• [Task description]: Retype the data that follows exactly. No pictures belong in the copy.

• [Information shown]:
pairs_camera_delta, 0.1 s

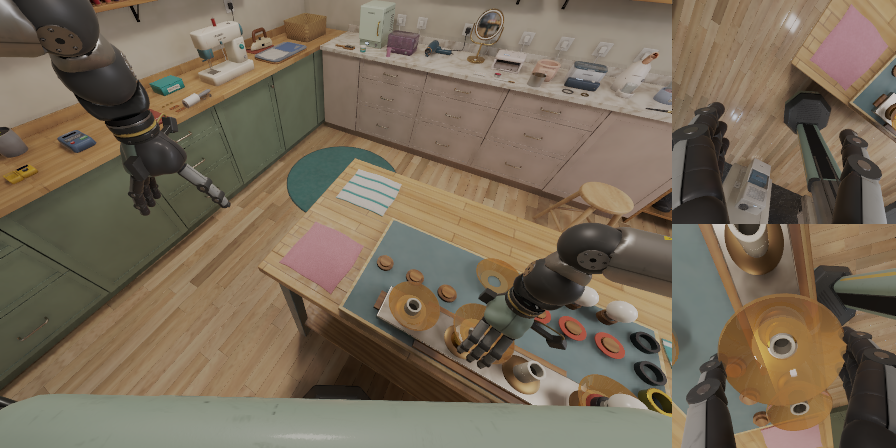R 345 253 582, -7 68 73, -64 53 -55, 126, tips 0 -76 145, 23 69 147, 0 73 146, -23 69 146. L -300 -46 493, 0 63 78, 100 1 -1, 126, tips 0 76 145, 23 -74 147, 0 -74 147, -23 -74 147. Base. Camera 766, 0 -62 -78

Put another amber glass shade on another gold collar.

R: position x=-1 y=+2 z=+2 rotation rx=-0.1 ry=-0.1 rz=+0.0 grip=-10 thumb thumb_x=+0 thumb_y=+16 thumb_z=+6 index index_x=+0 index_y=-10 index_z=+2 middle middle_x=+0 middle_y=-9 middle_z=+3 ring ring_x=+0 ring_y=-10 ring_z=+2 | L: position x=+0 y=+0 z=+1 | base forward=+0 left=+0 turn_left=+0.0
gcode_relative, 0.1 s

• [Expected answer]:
pairs_camera_delta, 0.1 s

R 345 253 582, -7 68 73, -64 53 -55, 126, tips 0 -76 145, 23 69 147, 0 73 146, -23 69 146. L -300 -46 493, 0 63 78, 100 1 -1, 126, tips 0 76 145, 23 -74 147, 0 -74 147, -23 -74 147. Base. Camera 766, 0 -62 -78

Put another amber glass shade on another gold collar.

R: position x=-1 y=+2 z=+2 rotation rx=-0.1 ry=-0.1 rz=+0.0 grip=-10 thumb thumb_x=+0 thumb_y=+16 thumb_z=+6 index index_x=+0 index_y=-10 index_z=+2 middle middle_x=+0 middle_y=-9 middle_z=+3 ring ring_x=+0 ring_y=-10 ring_z=+2 | L: position x=+0 y=+0 z=+1 | base forward=+0 left=+0 turn_left=+0.0
gcode_relative, 0.1 s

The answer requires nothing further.